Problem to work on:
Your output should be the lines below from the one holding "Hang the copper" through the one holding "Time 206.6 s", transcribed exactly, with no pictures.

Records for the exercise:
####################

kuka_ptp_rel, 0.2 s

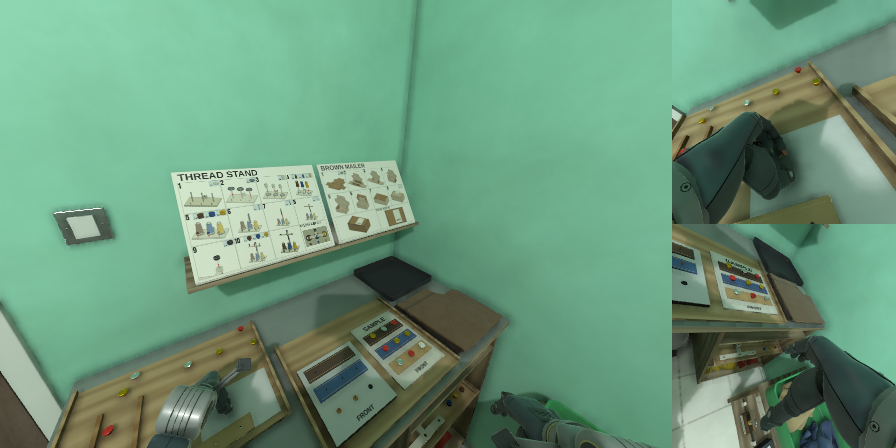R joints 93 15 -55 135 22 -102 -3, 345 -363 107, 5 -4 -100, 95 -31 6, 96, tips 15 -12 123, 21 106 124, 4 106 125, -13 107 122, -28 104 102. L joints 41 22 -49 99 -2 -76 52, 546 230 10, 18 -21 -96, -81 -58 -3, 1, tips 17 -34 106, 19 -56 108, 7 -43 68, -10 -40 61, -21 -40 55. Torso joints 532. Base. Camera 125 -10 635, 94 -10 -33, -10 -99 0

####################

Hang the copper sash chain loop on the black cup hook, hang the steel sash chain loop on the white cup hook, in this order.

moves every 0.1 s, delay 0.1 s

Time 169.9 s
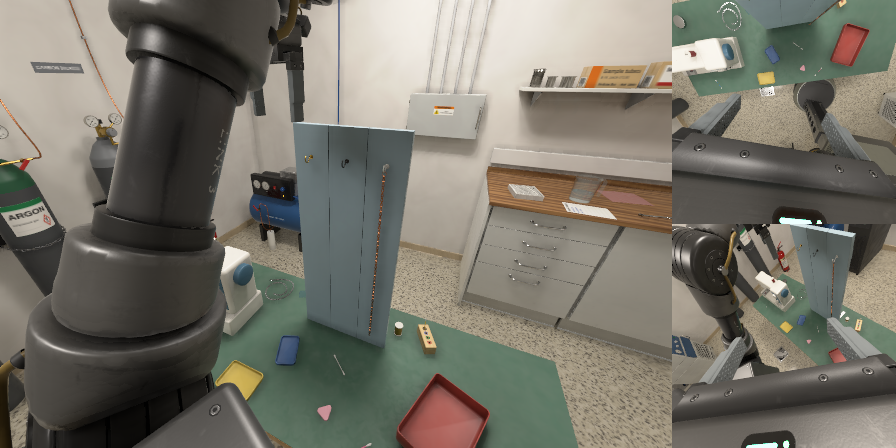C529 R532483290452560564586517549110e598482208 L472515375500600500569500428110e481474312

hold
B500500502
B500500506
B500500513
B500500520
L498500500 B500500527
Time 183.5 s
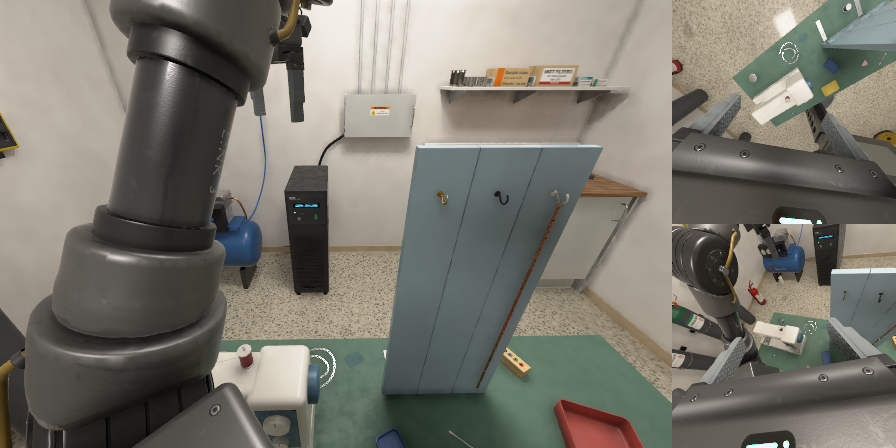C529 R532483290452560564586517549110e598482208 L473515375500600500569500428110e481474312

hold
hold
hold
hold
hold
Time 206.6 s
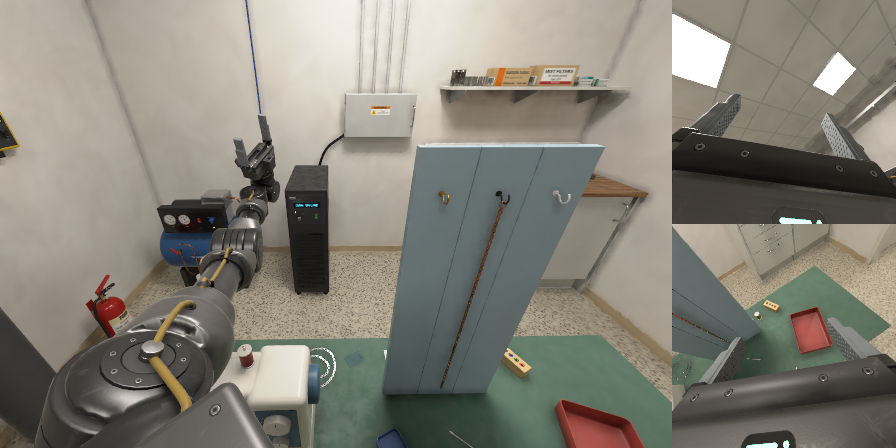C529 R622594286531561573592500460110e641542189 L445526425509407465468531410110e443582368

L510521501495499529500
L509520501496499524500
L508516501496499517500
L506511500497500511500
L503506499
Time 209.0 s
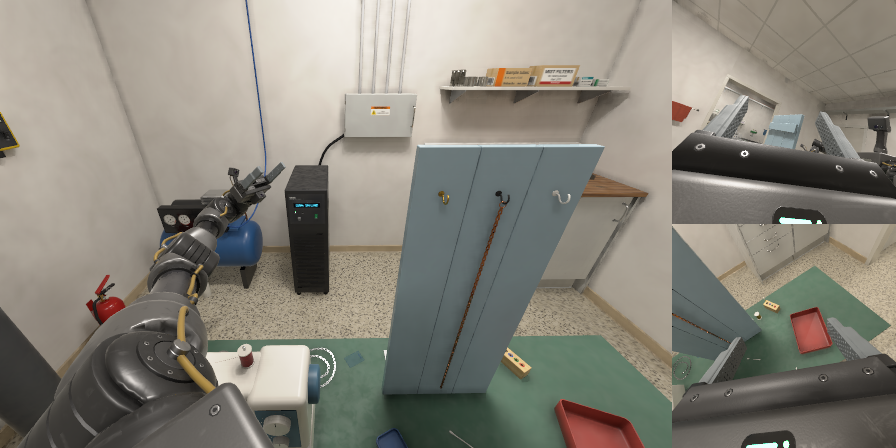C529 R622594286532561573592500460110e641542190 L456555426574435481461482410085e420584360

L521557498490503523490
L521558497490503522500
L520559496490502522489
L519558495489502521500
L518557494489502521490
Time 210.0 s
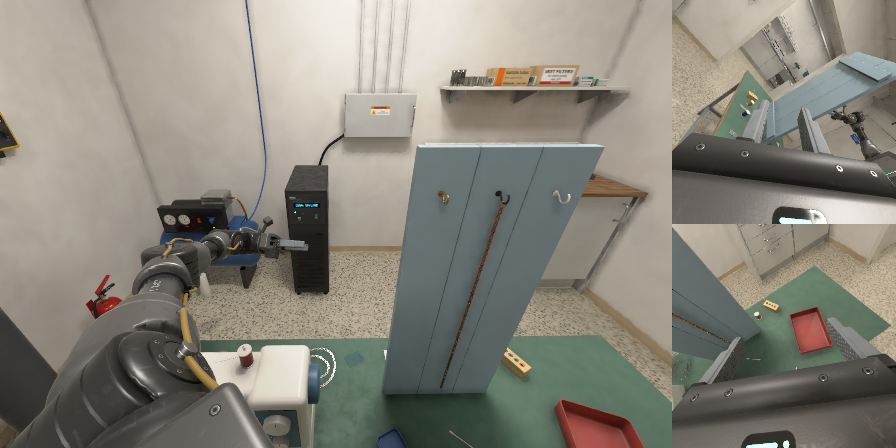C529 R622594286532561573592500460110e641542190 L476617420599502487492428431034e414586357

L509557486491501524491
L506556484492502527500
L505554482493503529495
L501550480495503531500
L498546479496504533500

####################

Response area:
Hang the copper sash chain loop on the black cup hook, hang the steel sash chain loop on the white cup hook, in this order.

moves every 0.1 s, delay 0.1 s

Time 169.9 s
C529 R532483290452560564586517549110e598482208 L472515375500600500569500428110e481474312

hold
B500500502
B500500506
B500500513
B500500520
L498500500 B500500527
Time 183.5 s
C529 R532483290452560564586517549110e598482208 L473515375500600500569500428110e481474312

hold
hold
hold
hold
hold
Time 206.6 s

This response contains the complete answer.